USA 2006
30.11.06
Roadmovie für Gewinner.
Filmfestivals bringen immer wieder kleine cineastische Highlights ans Tageslicht, die dadurch den Sprung ins (bestenfalls internationale) Kino schaffen. So auch der auf dem Sundance-Festival gefeierte Little Miss Sunshine, der auch in Locarno, Deauville, Helsinki, San Sebastián und Wien lief, und einmal mehr unter Beweis stellt, dass im Mainstreamkino zwischen Hollywood-Fließbandware und Special-Effects-Blockbustern auch heute noch Platz ist für die feinen und die schrägen Töne, abseits von Multimillionenbudgets.
Der größte Traum der kleinen Olive (Abigail Breslin) ist es, den “Little Miss Sunshine”-Schönheitswettbewerb für Kinder zu gewinnen. Um ihr die Teilnahme zu ermöglichen, beschließen ihre Eltern Sheryl und Richard (Toni Collette und Greg Kinnear), mit ihrem alten Vw-Bus zum Wettbewerb zu fahren, da das Geld für Flugtickets nicht ausreicht. Notgedrungen müssen der suizidgefährdete Onkel Frank (Steve Carrell) und der drogenabhängige Opa (Alan Arkin) mit auf die Reise quer durch die USA, da Sheryl die beiden nicht mit ihrem rebellischen Sohn Dwayne (Paul Dano) alleine lassen kann und will.
Drehbuchautor Michael Arndt hat Großartiges geleistet: Er schuf Charaktere, die auf der einen Seite realistisch sind, auf der anderen Seite jedoch sich selbst und die Lebenseinstellungen, für die sie stehen, wunderbar parodieren. Vater Richard, der vom Gewinnen besessene Motivationstrainer, der permanent mit dem eigenen Versagen konfrontiert wird; sein Sohn Dwayne, der seit neun Monaten kein Wort mehr gesprochen hat und erst wieder den Mund aufmachen will, wenn sich sein Traum Pilot zu werden erfüllt hat; der intelligente Frank, dessen unerfüllte Liebe ihn zum Selbstmordversuch trieb - Alle ihre Geschichten drehen sich um das zentrale Thema des Films: Ist man ein Gewinner im Leben oder ein Verlierer?

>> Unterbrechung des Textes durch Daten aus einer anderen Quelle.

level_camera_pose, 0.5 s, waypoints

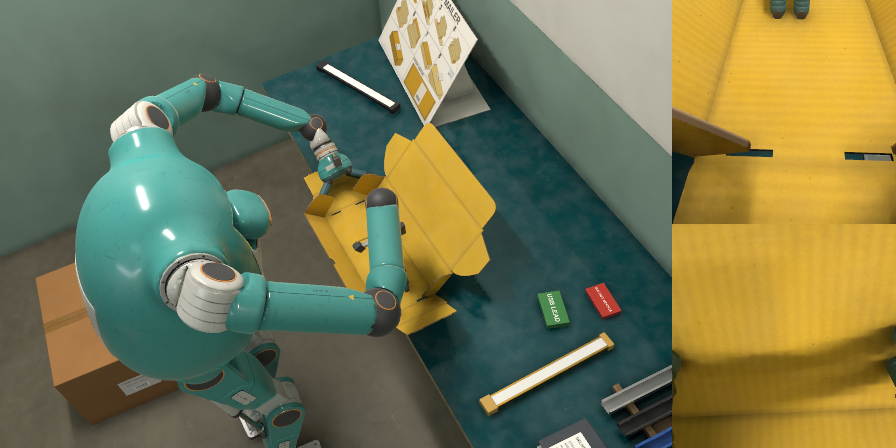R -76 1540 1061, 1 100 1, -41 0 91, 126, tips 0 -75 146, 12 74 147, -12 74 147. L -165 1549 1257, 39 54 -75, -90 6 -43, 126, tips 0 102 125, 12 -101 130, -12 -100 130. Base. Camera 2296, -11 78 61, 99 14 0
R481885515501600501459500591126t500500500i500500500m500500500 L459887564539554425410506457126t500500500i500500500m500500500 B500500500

Es offenbart sich eine herrliche, familiäre Gruppendynamik, die sowohl als Basis für pointierte Dialoge und skurrile Situationen dient, als auch genügend dramatisches Potential birgt, um Little Miss Sunshine nicht nur an der schrägen Oberfläche kratzen zu lassen.
Jonathan Dayton und Valerie Faris gelang ein intelligentes, vielschichtiges Roadmovie, das den ur-amerikanischen Gedanken vom Konkurrenzdenken in einer Tonlage parodiert, die stets zwischen herzensgut und bitterböse schwankt. Es ist dieser ehrliche, schwarzhumorige und sympathische Charme, der den Reiz des Films ausmacht und dessen Vielseitigkeit kennzeichnet.
Little Miss Sunshine ist ohne Frage eines dieser kleinen cineastischen Highlights, die kaum jemand auf der Rechnung hatte und die dennoch alles Vergleichbare weit hinter sich lassen. Für mich der beste Film des Jahres.